K.G. Subramanyan, a Retrospective
- Author: R. Siva Kumar
- Language: English
- Subject: Art
- Publisher: National Gallery of Modern Art
- Publication date: February 16, 2010
- Publication place: India
- Pages: 224 pages
- ISBN: 8187902132

= K.G. Subramanyan, a Retrospective =

2010 book by R. Siva Kumar

K.G. Subramanyan, a Retrospective is a book by R. Siva Kumar, released on the occasion of the fourth and largest retrospective show of K.G. Subramanyan, which was curated by R. Siva Kumar at the National Gallery of Modern Art.

The exhibition consisted of 300 paintings including terracotta reliefs, reverse paintings on glass and acrylic, linocuts, lithographs, etching, silkscreens, drawings, studies, children's books, toys and saras-paintings on terracotta platters-and the photographs of murals. and the range of materials includes terracotta, glass, paper, wood porcelain and metal cement.
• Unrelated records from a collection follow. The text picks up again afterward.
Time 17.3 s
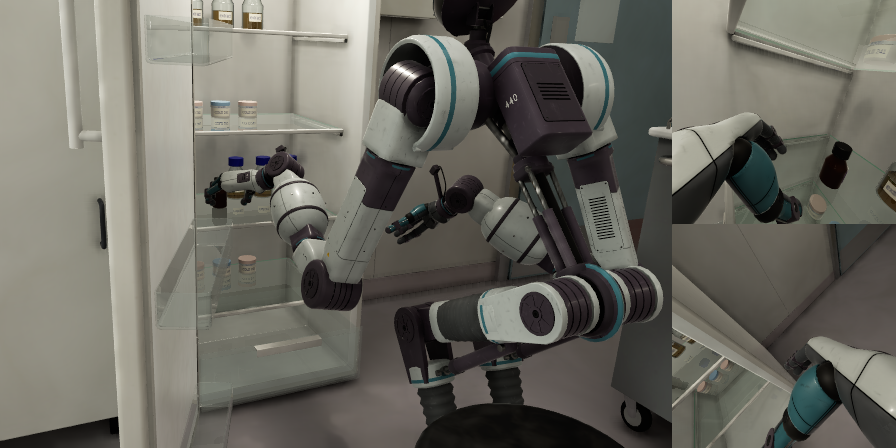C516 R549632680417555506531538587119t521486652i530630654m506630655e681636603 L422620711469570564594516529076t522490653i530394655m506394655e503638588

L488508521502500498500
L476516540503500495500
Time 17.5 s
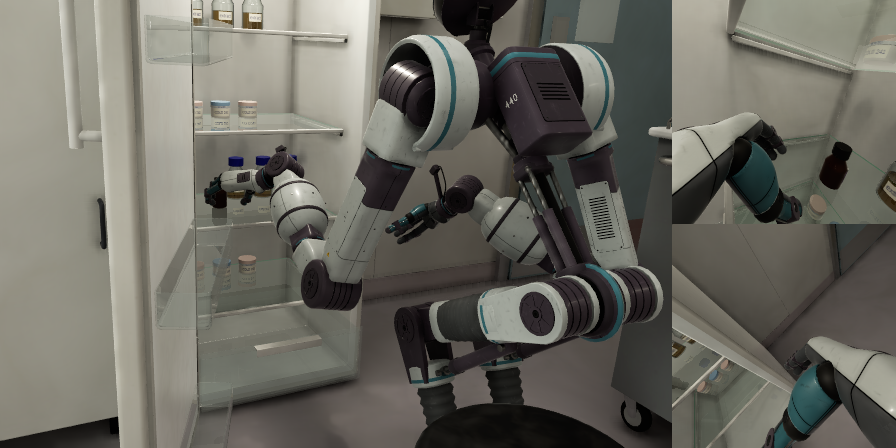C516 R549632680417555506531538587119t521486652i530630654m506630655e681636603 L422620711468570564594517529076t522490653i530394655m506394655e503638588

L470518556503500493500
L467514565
The book offers an insight into the creative processes of K.G. Subramanyan. While tracing the various aspects of his creativity, the book provides the influences that shaped him and gives a kaleidoscopic view of his six-decade long artistic journey from Kerala, Mahe, Santiniketan, Slade School in England, and later in various cities of Europe and America.

This book features as a part of the syllabus of Modern South Asian art at various universities.